Embree supports two acceleration structures that use the four-wide data parallel instructions provided by Intel® Streaming SIMD Extensions 4 (Intel® SSE4). The first is a bounding volume hierarchy with a branching factor of four5. It packs four boxes together in an SSE friendly layout and computes the intersection of a ray with all four of them in parallel. Triangles are treated similarly. The second acceleration structure is a traditional binary bounding volume hierarchy. It also stores the boxes in a special layout in memory and intersects a ray with the near and far planes of two boxes in parallel. This is possible with the fast shuffling operations provided by Intel® SSE4 and a simple arithmetic trick: min(a,b) = -max(-a,-b). This allows us to execute minimum and maximum computations in the same four-wide register by flipping some of the sign bits before and after the computation.
The acceleration structures are carefully optimized to take maximum advantage of the latest Intel® processors. Optimal instruction scheduling, latency minimization, and cache-coherent memory access patterns were important considerations.
Embree provides highly optimized ray tracing kernels that speed photo-realistic rendering on Intel® CPUs by up to 2x. Intel® has released these kernels as open source under the Apache 2.0 license.
Manfred Ernst is a Research Scientist at Intel Labs, where he is leading the Augmented Reality Lab. His primary research interests are photorealistic rendering, high-performance ray tracing, data compression and scene graph architectures. Before joining Intel in 2009, Manfred co-founded Bytes+Lights, a company that developed software for CAD data preparation and visualization. Manfred received his Diploma in Computer Science and his PhD from the University of Erlangen-Nuremberg in Germany.
Sven Woop is a Research Scientist at Intel Labs. His research interests include Computer Graphics, Parallel Programming, Programming Languages, and Hardware Design. Before joining Intel in summer 2007, he worked on a ray tracing hardware architecture and a shading language for a real-time ray tracing system. Sven received his Diploma in Computer Science and his PhD from Saarland University in Germany.
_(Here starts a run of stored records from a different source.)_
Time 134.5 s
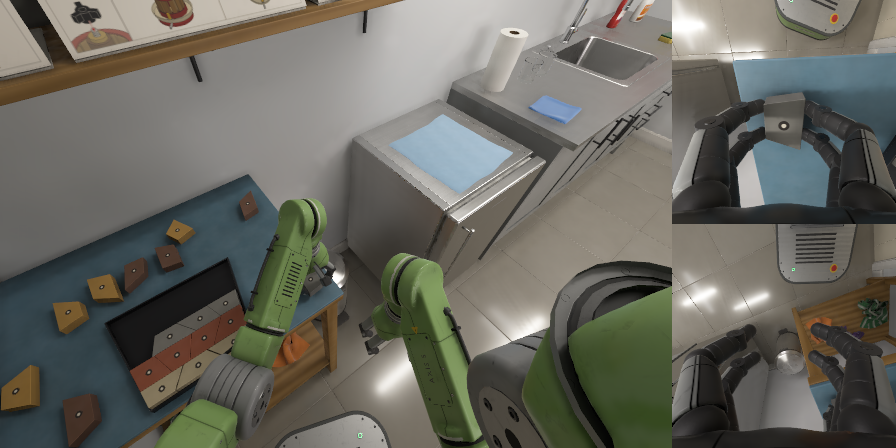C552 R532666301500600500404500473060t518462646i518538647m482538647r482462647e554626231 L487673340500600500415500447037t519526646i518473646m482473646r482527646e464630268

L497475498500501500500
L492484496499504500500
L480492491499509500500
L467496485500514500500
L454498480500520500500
1 James T. Kajiya: The Rendering Equation. In Proceedings of SIGGRAPH '86, pp. 143-150, (1986).
2 Toshiya Hachisuka and Henrik Wann Jensen: Stochastic Progressive Photon Mapping. In Proceedings of SIGGRAPH Asia 2009, Article 141, (2009).
3 Matt Pharr and Greg Humphreys: Physically Based Rendering: From Theory To Implementation. Morgan Kaufmann, 2nd revised edition, (2010).
4 Robert L. Cook, Thomas Porter, Loren Carpenter: Distributed Ray Tracing. In Proceedings of SIGGRAPH '84, pp. 137-145, (1984).
5 Manfred Ernst and Günther Greiner: Multi Bounding Volume Hierarchies. In Proceedings of the IEEE/EG Symposium on Interactive Ray Tracing 2008, pp. 35-40, (2008).